[LeetCode] 222. Count Complete Tree Nodes
阿新 • • 發佈:2018-11-09
Count Complete Tree Nodes
Given a complete binary tree, count the number of nodes.
Note:
In a complete binary tree every level, except possibly the last, is completely filled, and all nodes in the last level are as far left as possible. It can have between 1 and 2h nodes inclusive at the last level h.
Example:
Input:
1
/ \
2 3
/ \ /
4 5 6
Output: 6
解析
求完整二叉樹的節點個數,直接遞迴左右節點個數。
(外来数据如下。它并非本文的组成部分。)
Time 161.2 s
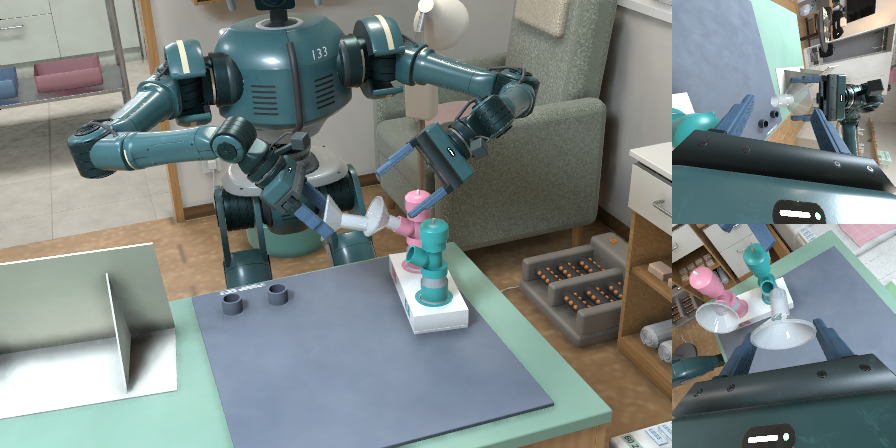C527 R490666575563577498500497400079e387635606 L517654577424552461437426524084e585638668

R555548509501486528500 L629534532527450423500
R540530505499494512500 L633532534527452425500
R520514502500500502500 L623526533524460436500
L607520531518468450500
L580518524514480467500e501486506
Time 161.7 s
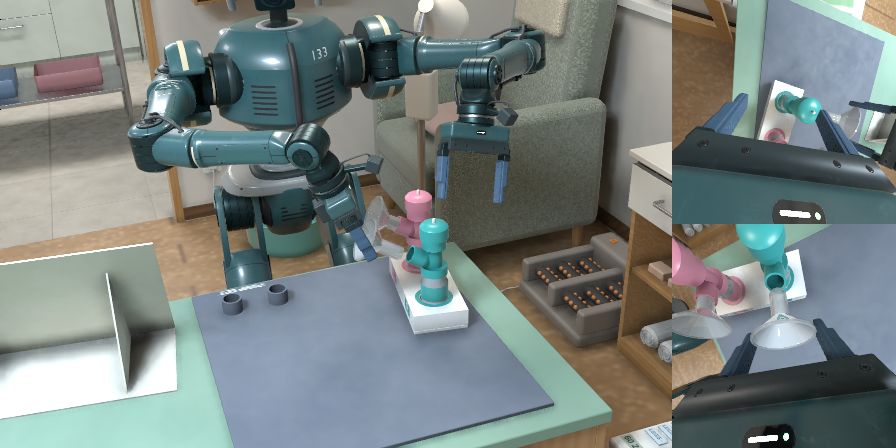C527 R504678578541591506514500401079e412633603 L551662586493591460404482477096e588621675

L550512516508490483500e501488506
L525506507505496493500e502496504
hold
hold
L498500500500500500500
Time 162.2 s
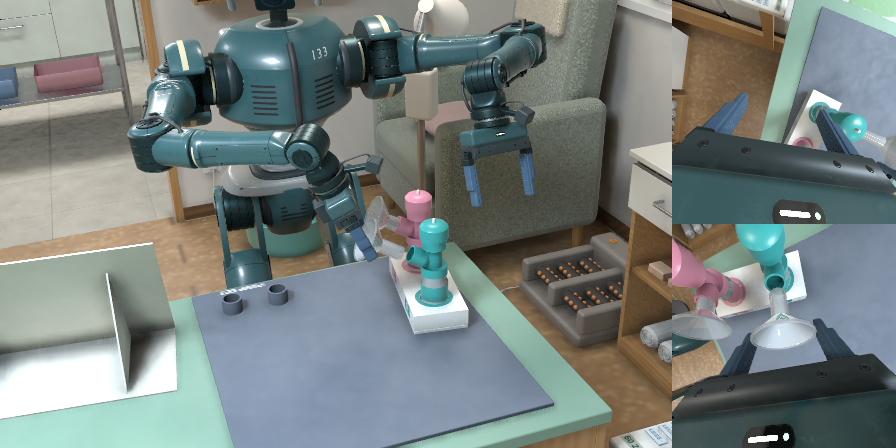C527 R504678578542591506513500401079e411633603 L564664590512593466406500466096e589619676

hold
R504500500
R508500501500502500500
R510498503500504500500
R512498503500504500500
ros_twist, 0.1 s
分別找出以當前節點為根節點的左子樹和右子樹的高度並對比,如果相等,則說明是滿二叉樹,直接返回節點個數,如果不相等,則節點個數為左子樹的節點個數加上右子樹的節點個數再加1(根節點),其中左右子樹節點個數的計算可以使用遞迴來計算。
程式碼
class Solution {
public:
int countNodes(TreeNode* root) {
if(!root) return 0;
TreeNode* leftnode = root->left ;
TreeNode* rightnode = root->right;
int lefth,righth;
lefth = righth = 0;
while(leftnode){
lefth ++;
leftnode = leftnode->left;
}
while(rightnode){
righth ++;
rightnode = rightnode->right;
}
if (lefth == righth) return pow(2, lefth+1) -1;
else return countNodes(root->left) + countNodes(root->right) +1;
}
};